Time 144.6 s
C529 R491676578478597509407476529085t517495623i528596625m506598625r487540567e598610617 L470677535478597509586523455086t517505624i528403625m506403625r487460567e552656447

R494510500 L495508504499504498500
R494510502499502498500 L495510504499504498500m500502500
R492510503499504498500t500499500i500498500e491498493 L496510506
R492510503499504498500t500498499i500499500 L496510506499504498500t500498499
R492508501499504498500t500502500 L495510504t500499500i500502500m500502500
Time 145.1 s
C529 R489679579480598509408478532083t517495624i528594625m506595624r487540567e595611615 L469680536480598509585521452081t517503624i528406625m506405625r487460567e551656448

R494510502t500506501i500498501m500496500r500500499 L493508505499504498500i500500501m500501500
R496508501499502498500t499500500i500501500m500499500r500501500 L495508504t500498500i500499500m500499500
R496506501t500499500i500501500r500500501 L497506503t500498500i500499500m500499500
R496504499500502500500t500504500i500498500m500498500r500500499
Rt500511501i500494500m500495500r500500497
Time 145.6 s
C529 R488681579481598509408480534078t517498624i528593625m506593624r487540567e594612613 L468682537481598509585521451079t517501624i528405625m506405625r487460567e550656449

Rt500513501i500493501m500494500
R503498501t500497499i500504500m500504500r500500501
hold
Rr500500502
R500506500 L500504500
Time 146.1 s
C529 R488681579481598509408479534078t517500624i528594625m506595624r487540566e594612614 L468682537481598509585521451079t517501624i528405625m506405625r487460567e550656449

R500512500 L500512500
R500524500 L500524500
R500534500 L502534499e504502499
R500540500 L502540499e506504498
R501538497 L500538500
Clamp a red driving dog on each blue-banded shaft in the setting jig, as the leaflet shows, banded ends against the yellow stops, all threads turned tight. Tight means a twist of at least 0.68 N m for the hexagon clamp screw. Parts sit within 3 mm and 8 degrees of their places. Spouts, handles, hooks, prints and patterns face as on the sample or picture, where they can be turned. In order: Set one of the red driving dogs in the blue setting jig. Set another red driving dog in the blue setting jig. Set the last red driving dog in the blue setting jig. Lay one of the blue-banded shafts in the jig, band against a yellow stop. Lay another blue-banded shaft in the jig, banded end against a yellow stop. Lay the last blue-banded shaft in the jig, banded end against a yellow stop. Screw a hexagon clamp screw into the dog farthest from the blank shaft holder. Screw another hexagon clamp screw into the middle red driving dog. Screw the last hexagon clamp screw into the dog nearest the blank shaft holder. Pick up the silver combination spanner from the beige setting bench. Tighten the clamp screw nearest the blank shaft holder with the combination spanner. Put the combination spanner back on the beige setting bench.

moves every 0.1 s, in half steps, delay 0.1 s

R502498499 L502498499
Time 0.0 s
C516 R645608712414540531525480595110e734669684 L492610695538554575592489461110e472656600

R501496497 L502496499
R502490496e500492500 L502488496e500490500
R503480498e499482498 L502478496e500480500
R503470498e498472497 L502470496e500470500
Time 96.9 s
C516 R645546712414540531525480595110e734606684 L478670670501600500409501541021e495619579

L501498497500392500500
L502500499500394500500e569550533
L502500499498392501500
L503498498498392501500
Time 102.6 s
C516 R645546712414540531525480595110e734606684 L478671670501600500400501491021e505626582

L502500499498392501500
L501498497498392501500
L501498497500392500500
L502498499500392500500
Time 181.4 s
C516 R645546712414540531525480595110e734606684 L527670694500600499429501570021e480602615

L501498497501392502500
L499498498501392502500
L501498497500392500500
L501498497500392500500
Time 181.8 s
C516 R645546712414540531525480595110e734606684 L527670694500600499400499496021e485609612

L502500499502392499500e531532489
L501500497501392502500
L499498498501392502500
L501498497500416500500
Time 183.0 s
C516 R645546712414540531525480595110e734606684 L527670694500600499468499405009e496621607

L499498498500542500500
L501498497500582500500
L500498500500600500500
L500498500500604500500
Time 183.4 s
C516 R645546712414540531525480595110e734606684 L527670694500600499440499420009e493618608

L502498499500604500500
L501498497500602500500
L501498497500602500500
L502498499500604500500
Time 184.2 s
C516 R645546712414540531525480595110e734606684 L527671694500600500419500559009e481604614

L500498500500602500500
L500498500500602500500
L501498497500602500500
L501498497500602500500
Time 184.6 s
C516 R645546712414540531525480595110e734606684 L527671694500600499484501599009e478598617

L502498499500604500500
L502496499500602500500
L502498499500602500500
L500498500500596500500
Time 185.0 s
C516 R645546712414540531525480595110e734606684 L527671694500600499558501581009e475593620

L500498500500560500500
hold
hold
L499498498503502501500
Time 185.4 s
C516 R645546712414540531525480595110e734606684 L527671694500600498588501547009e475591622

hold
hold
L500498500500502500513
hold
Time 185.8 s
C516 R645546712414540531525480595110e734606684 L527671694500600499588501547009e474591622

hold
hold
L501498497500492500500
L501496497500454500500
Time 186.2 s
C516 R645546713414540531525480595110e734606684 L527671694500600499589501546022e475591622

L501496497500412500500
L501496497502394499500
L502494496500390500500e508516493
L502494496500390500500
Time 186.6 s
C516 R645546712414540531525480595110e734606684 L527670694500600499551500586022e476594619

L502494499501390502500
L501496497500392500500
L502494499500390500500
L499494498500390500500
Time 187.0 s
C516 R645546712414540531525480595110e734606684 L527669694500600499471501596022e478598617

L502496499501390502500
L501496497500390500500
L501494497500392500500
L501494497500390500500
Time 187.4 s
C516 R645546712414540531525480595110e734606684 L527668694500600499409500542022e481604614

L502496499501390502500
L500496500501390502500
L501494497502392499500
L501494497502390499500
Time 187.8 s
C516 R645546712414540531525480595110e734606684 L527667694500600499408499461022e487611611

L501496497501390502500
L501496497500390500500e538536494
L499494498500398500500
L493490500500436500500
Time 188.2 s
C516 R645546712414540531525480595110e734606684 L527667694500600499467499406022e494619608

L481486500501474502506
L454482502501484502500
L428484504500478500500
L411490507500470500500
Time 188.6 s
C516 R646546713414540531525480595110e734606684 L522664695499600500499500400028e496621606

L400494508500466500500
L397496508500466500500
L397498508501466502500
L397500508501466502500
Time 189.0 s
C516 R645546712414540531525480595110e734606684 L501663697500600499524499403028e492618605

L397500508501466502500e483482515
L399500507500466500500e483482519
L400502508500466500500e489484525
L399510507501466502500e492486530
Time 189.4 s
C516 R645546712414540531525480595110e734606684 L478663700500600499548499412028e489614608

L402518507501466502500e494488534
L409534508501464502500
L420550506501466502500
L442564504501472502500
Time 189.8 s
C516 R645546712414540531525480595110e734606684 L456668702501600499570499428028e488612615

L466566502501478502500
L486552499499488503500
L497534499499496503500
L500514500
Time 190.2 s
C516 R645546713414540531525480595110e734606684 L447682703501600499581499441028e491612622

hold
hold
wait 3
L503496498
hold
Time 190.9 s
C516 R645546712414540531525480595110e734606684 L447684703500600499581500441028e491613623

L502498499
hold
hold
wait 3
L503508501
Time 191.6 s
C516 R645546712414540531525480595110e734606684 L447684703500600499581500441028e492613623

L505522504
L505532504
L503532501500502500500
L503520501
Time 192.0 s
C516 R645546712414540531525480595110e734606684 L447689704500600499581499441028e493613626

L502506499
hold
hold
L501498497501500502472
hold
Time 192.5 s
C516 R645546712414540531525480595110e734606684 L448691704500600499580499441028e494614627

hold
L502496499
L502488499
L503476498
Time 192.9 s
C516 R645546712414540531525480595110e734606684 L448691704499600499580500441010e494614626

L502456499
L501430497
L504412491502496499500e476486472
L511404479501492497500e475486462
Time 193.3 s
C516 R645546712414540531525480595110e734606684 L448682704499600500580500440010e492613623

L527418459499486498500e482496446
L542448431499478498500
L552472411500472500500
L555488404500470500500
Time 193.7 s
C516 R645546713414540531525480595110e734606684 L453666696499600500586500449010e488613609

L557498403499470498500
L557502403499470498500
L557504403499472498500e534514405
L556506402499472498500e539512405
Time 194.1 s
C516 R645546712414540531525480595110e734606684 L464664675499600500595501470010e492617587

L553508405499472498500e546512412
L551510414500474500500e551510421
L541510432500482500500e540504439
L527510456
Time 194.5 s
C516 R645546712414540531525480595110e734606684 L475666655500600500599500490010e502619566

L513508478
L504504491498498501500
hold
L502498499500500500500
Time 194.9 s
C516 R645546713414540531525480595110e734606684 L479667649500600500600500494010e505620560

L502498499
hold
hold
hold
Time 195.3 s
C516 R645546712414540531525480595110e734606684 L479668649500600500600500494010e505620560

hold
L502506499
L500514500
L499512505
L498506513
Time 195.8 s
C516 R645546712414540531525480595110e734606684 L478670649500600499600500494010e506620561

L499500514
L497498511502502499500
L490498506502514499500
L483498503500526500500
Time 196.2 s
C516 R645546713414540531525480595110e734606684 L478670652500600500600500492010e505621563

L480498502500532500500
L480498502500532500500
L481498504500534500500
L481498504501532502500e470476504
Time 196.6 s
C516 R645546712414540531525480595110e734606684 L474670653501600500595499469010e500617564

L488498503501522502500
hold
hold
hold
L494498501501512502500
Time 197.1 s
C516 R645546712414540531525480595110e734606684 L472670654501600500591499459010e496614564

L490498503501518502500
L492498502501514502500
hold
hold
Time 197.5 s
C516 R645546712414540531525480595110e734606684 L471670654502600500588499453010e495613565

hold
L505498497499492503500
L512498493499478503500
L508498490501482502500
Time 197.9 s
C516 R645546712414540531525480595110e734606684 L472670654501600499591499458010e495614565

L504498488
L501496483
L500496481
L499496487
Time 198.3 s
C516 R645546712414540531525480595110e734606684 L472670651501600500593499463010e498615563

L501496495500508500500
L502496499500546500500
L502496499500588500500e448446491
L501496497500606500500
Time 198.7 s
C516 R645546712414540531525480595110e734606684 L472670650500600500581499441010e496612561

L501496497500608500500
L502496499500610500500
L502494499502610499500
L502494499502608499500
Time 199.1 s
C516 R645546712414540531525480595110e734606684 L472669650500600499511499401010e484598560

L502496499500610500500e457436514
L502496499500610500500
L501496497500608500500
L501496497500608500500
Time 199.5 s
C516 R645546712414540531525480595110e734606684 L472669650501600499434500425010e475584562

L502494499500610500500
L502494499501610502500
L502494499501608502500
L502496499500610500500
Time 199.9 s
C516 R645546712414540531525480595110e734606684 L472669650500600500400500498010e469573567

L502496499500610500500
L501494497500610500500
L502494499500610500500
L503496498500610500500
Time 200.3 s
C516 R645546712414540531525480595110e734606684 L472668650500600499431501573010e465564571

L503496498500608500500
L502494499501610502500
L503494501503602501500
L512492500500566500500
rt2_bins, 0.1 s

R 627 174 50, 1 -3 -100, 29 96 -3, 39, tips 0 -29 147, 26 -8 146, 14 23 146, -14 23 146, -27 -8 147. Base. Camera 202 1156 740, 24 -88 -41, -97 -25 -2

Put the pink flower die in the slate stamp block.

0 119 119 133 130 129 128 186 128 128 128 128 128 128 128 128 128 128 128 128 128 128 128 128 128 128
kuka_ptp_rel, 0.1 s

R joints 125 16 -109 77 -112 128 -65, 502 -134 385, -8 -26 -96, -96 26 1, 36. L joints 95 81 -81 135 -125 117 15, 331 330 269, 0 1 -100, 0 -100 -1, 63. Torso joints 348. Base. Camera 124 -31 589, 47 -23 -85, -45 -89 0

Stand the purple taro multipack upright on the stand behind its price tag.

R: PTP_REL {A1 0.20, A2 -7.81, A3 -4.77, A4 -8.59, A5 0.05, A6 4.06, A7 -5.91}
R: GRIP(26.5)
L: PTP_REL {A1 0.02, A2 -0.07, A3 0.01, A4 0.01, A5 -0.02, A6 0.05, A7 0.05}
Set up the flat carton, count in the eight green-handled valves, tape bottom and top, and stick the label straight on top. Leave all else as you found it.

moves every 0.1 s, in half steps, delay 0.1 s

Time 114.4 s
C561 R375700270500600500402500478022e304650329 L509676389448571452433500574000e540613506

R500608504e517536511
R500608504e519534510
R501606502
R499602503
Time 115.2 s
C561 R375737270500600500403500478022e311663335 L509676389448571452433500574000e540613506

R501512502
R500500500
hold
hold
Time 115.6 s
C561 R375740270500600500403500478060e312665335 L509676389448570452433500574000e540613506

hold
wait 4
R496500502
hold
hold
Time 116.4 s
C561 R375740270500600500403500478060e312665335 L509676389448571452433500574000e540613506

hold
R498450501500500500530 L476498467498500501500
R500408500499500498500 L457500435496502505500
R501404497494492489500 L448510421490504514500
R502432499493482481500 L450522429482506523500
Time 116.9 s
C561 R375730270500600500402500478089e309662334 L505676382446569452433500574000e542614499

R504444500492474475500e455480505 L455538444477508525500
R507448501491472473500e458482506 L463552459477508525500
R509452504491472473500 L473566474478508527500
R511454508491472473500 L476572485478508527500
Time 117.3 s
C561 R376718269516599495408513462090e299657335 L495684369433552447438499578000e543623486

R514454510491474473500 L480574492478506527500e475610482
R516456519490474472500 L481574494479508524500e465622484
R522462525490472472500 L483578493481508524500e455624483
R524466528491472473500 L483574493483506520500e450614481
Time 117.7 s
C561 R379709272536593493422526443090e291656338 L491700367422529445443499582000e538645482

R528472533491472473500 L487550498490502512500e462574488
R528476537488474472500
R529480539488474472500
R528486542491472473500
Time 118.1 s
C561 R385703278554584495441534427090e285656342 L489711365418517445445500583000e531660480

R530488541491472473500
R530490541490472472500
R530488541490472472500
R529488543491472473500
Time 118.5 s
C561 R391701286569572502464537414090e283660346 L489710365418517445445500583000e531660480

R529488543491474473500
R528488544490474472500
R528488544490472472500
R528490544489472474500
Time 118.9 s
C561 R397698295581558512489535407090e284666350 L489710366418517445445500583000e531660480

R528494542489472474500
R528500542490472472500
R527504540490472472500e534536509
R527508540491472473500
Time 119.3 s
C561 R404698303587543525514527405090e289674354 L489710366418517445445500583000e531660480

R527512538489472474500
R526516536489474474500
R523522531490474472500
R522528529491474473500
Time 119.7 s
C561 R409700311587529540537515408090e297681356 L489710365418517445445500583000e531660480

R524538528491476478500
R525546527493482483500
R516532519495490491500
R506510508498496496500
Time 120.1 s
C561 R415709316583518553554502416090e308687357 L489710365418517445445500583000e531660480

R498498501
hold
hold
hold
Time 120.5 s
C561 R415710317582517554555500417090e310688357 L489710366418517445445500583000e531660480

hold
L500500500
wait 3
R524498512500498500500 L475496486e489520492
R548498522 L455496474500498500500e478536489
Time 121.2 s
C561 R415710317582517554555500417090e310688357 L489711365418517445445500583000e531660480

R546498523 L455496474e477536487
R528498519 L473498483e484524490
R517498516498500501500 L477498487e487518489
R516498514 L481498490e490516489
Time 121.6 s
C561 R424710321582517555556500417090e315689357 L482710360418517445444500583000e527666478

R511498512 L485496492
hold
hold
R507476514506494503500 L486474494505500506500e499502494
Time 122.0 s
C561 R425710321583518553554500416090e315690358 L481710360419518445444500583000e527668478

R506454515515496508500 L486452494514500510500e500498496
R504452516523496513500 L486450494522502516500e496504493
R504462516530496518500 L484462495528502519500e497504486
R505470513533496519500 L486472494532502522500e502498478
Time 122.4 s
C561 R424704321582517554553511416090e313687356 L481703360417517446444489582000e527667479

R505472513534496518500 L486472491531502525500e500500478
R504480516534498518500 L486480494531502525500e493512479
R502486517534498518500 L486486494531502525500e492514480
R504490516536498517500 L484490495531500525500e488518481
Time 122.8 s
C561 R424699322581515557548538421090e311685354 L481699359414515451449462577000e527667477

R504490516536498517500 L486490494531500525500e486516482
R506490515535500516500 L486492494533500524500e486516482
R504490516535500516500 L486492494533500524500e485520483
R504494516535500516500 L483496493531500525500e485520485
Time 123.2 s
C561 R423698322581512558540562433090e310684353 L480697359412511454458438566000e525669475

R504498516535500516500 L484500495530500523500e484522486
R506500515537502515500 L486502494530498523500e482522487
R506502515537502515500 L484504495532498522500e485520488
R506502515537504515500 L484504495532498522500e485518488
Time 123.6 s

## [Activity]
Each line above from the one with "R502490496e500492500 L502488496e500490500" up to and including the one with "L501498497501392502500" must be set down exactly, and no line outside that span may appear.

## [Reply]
R502490496e500492500 L502488496e500490500
R503480498e499482498 L502478496e500480500
R503470498e498472497 L502470496e500470500
Time 96.9 s
C516 R645546712414540531525480595110e734606684 L478670670501600500409501541021e495619579

L501498497500392500500
L502500499500394500500e569550533
L502500499498392501500
L503498498498392501500
Time 102.6 s
C516 R645546712414540531525480595110e734606684 L478671670501600500400501491021e505626582

L502500499498392501500
L501498497498392501500
L501498497500392500500
L502498499500392500500
Time 181.4 s
C516 R645546712414540531525480595110e734606684 L527670694500600499429501570021e480602615

L501498497501392502500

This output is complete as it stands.